CS 294-4: Connectionist and Neural Computation

Lecture 3 - September 2, 1997

Nerve cells (neurons) are extremely complex entities. Their behavior and their interaction with other nerve cells are studied at a cellular and molecular level by neurobiologists. We reviewed some of this material in brief in Lecture 2. For a detailed discussion refer to Principles of Neural Science, 3rd edition, Kandel, E.R., Schwartz, J.H. and Jessell, T.M.

In this lecture we will look at several computational abstractions of neurons and neuronal interactions. One of the first such abstraction was proposed in 1943 by McCulloch and Pitts in their paper "A logical calculas of the ideas immanent in nervous activity," which appeared in Bulletin of Mathematical Biophysics 9: (reprinted in Neurocomputing (eds) J.A. Anderson and E. Rosenfeld (on reserve)). McCulloch and Pitts modeled neurons as simple Binary Threshold Units (or Threshold Logic Units) with fixed thresholds and uniform weights and showed that networks of such units could realize any finite expression of propositional logic.

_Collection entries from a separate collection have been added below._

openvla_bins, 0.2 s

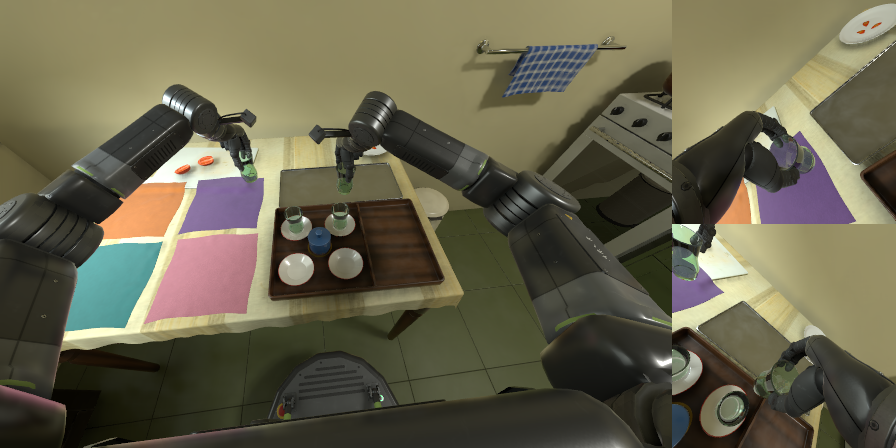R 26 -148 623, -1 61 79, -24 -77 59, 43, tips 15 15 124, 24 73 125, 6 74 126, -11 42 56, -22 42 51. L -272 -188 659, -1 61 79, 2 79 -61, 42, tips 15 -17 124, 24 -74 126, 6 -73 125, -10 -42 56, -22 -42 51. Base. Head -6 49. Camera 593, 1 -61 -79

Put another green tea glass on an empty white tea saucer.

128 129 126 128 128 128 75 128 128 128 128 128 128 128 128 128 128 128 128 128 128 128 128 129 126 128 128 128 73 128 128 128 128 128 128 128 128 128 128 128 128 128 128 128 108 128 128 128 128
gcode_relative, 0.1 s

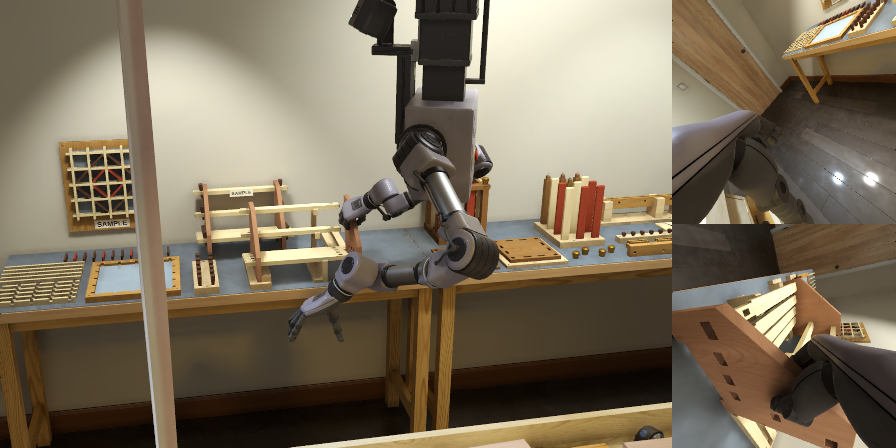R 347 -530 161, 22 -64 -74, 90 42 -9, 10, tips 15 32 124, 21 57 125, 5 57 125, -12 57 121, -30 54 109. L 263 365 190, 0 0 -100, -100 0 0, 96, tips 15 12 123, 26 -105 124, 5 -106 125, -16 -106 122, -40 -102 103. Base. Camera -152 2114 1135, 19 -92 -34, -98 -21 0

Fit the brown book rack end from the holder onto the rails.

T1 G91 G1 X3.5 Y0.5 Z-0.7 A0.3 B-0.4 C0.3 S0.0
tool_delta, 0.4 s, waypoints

In 1958 Rosenblatt proposed a family of computational abstractions of neurons called perceptrons ("The perceptron: a probabilistic model for information storage and organization in the brain" Psychological Review 65: (reprinted in the Anderson and Rosenfeld book on reserve). Perceptrons were more complex than the McCulloch and Pitts neurons, and most importantly, they were capable of learning. Subsequently, it was shown that simple perceptrons can be trained to discriminate linearly separable classes. This result, known as the "perceptron convergence theorem", appears in a 1962 paper by H.D. Block "The perceptron: a model of brain functioning. I", Reviews of Modern Physics 34: (reprinted in the Anderson and Rosenfeld book).

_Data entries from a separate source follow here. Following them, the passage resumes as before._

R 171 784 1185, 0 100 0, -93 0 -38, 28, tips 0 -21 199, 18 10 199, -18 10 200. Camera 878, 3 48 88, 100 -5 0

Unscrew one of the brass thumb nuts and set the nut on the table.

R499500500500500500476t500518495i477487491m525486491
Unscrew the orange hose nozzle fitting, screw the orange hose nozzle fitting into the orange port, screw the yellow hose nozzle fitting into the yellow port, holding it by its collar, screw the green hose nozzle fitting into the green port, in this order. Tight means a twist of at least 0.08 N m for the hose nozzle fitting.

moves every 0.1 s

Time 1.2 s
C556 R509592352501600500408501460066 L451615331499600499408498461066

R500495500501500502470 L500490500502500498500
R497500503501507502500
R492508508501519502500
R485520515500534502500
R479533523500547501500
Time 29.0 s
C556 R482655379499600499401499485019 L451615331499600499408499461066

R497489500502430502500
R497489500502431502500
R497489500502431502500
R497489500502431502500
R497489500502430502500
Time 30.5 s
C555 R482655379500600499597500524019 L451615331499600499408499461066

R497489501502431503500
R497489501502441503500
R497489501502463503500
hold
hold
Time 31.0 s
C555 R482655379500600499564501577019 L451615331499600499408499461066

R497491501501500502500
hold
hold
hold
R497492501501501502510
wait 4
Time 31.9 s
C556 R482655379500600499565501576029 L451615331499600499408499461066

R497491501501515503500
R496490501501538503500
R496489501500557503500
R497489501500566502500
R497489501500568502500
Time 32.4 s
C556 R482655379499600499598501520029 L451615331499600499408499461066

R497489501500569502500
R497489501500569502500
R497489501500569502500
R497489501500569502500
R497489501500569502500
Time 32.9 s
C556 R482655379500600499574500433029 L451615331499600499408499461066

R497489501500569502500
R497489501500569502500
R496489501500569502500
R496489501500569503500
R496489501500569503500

In 1982 Feldman and Ballard proposed a computationally sophisticated model of a neuron that incorporated several interesting ideas. Their model characterized a neuron in terms of a potential (analogous to its membrane potential), an output value (analogous to its firing rate), and a state together with associated functions that specified how the potential, output, and state of a unit at time t+1 were derived from the input, potential, and state of the unit at time t. The Feldman and Ballard model also incorporated other ideas such as units with multiple input sites and conjunctive connections (see "Connectionist models and their properties" Cognitive Science, 6: (reprinted in the Anderson and Rosenfeld book).

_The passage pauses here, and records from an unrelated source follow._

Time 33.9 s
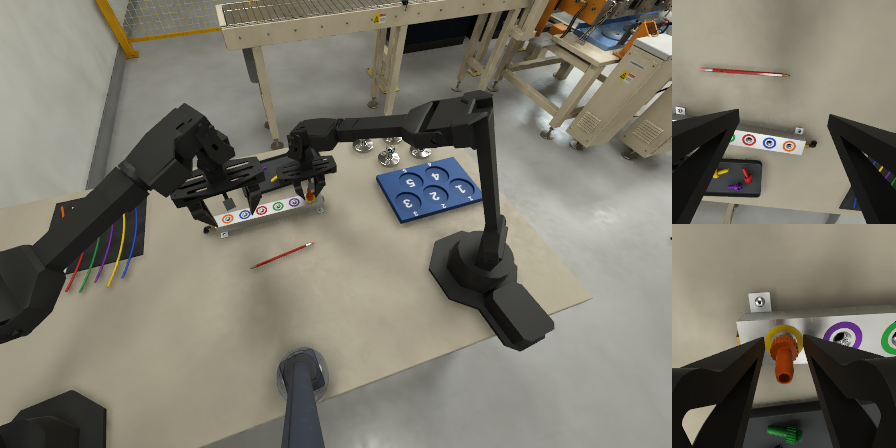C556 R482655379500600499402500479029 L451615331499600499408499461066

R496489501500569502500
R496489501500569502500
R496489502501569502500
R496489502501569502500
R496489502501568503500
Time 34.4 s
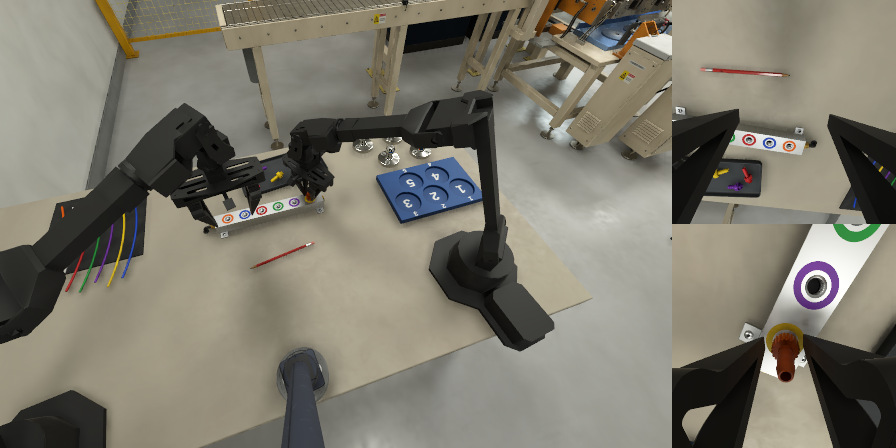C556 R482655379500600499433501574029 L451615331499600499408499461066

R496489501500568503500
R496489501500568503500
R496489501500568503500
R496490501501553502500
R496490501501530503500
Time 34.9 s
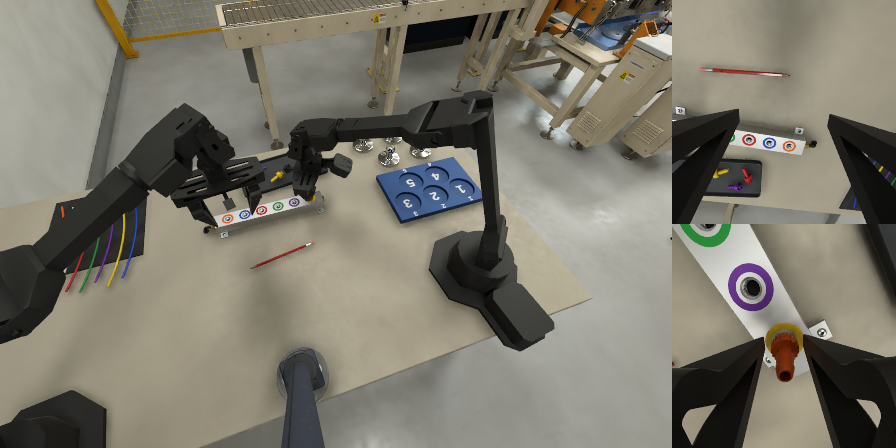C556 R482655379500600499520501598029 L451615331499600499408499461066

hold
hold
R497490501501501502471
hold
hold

The year 1982 also saw the publication of a paper by Hopfield where he described emergent associative memory properties of symmetrically connected Binary Threshold Units (see "Neural networks and physical systems with emergent collective computational abilities" Proceedings of the National Academy of Sciences 79: (reprinted in Anderson and Rosenfeld). This model was extended by Hinton and Sejnowski who proposed the use of stochastic Binary Threshold Units to realize the "Boltzmann Machine" (see "A learning algorithm for Boltzmann machines" Cognitive Science 9 (reprinted in the Anderson and Rosenfeld book).

We will also discuss:

  • sigmoid units made famous by their use in gradient descent learning algortihms such as backpropagation (see D.E. Rumelhart, G.E. Hinton and R.J. Williams "Learning internal representations by error propagation", in Parallel Distributed Processing, vol. 1},
  • 3/2 binder units used in many structured connectionist models (see "Semantic Nets, Neural Nets, and Routines" L. Shastri and J.A. Feldman in Advances in Cognitive Science, 1 (Ed) N.E. Sharkey, Horwood. 1986).
  • rho-btu units introduced by V. Ajjanagadde and L. Shastri in their model of dynamic binding using temporal synchrony. These units encode information not in their firing rate but rather in their time of firing relative to other units. (see "Rules and Variables in Neural Nets" Neural Computation, 3(1) 1991.)